Paul from the MS community: How did you make the decision to have HSCT?
Dave Bexfield, MSers Expert and founder of Active MSers: Hi, my name’s Dave Bexfield and I run the website, ActiveMSers.org, to help people with this disease stay active physically, intellectually and socially. And I started it ten years ago.
Paul: Great. So the reason we’re talking to you today is because you have been on HSCT treatment, so my first question would be, how did you make the decision to have HSCT?
Dave Bexfield: I didn’t really make the decision to have it, I was kind of forced into it. About eight years ago, it was actually in the spring of 2009 when my MS was just burbling along fine, I wasn’t too disabled, a friend sent me an email and she had this clinical trial on HSCT and I said no, you’re crazy, you’re batshit crazy.

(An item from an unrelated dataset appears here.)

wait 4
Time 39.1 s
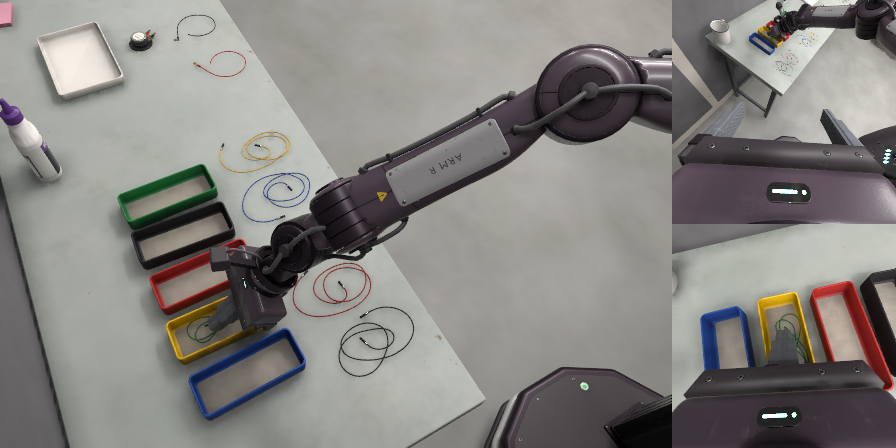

And six months later I couldn’t walk across my living room floor, I was using a walker, I was incredibly disabled and I needed an emergency treatment and I needed it right away. So it was, it was really a must-do at that time, and I tried to get into a clinical trial on Lemtrada, and I failed that, and this trial was the one thing that could save my life.
Paul: So would you say then the anxiety associated with what might come with the treatment sort of overcame the potential benefits you saw in the treatment?
Dave Bexfield: Yeah, I mean the risks were substantial but I felt at the time I didn’t really have a choice. It was intense. I mean I couldn’t use my underarm deodorant, which really bothered me, because I couldn’t do the squeezy thing to spray under my arms and I was too weak.
It was challenging to stand, I couldn’t tie my shoes, I signed my name almost using my fist, it was that bad. When I had to sign consent forms, I just put a pen in there and I just kind of barely was able to initial. My MS had just ramped up in an incredibly fast manner.